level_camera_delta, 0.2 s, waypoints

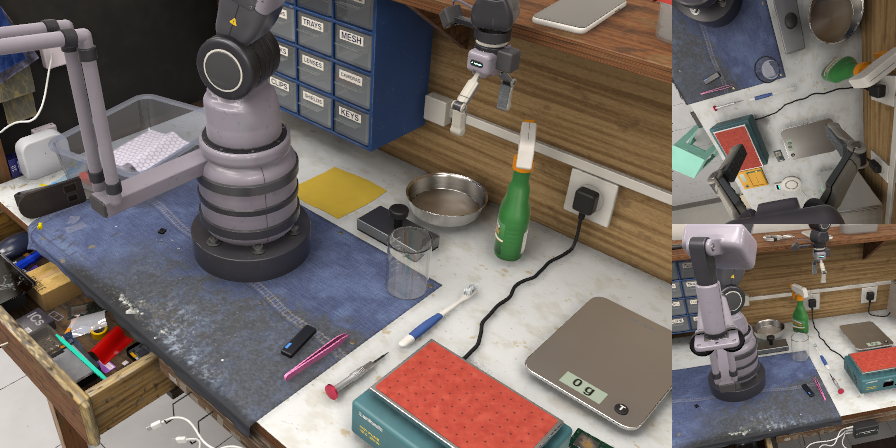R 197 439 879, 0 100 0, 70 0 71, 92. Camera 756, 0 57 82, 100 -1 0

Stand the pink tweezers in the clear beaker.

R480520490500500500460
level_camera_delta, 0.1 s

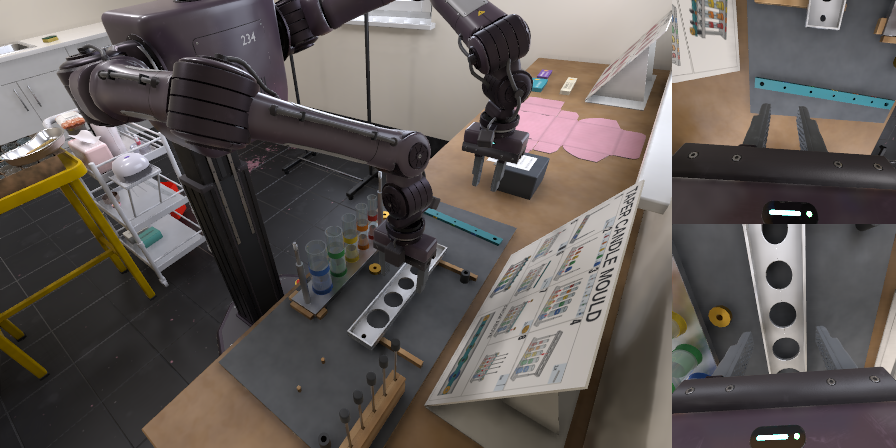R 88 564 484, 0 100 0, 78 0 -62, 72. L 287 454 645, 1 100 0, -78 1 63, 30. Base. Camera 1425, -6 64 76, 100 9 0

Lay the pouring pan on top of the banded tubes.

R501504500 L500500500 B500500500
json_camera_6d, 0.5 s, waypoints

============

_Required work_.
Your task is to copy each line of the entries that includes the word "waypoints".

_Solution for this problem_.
level_camera_delta, 0.2 s, waypoints
json_camera_6d, 0.5 s, waypoints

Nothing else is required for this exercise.